Et pour lutter contre le chômage, le candidat anticapitaliste a sa philosophie: "Il n'y a aucune raison qu'il y ait 6 millions de gens dans le chômage ou la précarité et qu'à côté de ça il y ait des gens en burn-out. Il faut répartir tout ça entre toutes et tous". Répartir le travail en réduisant les semaines à 32 heures sans perte de salaire. Embaucher en conséquence et interdire les licenciements.
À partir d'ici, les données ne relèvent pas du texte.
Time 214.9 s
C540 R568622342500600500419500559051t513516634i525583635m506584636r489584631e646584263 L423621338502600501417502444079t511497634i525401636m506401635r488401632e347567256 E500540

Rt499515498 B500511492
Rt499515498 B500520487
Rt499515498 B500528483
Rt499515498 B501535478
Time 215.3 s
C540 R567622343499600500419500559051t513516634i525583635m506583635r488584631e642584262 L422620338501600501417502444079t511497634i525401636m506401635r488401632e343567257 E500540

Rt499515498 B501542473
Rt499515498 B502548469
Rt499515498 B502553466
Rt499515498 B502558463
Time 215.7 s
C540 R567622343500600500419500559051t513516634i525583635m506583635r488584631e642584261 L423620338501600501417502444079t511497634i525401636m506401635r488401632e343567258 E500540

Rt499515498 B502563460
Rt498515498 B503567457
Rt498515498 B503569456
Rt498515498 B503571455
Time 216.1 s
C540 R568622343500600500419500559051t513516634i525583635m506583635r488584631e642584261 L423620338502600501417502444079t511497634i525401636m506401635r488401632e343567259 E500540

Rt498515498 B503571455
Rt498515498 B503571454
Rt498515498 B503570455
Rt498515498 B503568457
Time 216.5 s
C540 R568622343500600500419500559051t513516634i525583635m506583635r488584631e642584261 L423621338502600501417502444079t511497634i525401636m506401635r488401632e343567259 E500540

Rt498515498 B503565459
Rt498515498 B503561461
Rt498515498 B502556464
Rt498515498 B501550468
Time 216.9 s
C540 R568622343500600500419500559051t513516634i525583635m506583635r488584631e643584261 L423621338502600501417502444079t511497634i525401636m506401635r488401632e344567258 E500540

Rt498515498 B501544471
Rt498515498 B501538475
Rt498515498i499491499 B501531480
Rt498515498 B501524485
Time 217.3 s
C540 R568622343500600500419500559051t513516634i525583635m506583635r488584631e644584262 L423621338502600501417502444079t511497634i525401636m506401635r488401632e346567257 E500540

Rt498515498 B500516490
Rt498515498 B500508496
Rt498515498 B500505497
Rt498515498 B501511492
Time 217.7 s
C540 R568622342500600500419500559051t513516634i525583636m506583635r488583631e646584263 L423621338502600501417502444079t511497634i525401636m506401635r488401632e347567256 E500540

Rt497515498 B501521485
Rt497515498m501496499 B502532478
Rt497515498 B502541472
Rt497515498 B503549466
Des mesures qu'il affirme pouvoir financer: "Pendant des décennies, les gens se sont battus pour réduire le temps de travail et pour permettre que les conditions de vie s'améliorent et on sait qu'il y a les moyens qui existent pour cela".

"On aurait un peu de temps pour soi"

Ces propositions sont accueillies par des minutes d'applaudissements, car les sympathisants, à l'image de Daniela, ont une petite idée pour trouver l’argent nécessaire: "Quand on voit les chiffres des milliardaires en France, on voit que de l'argent il y en a, il est juste très mal réparti".

Et comme Guillaume, les personnes présentes n'émettent aucun doute sur les bienfaits de telles mesures: "On aurait un peu de temps pour soi, pour la vie de famille, pour la vie culturelle".

D'autant que Philippe Poutou promet également une hausse du pouvoir d'achat en augmentant tous les salaires de 300 euros par mois.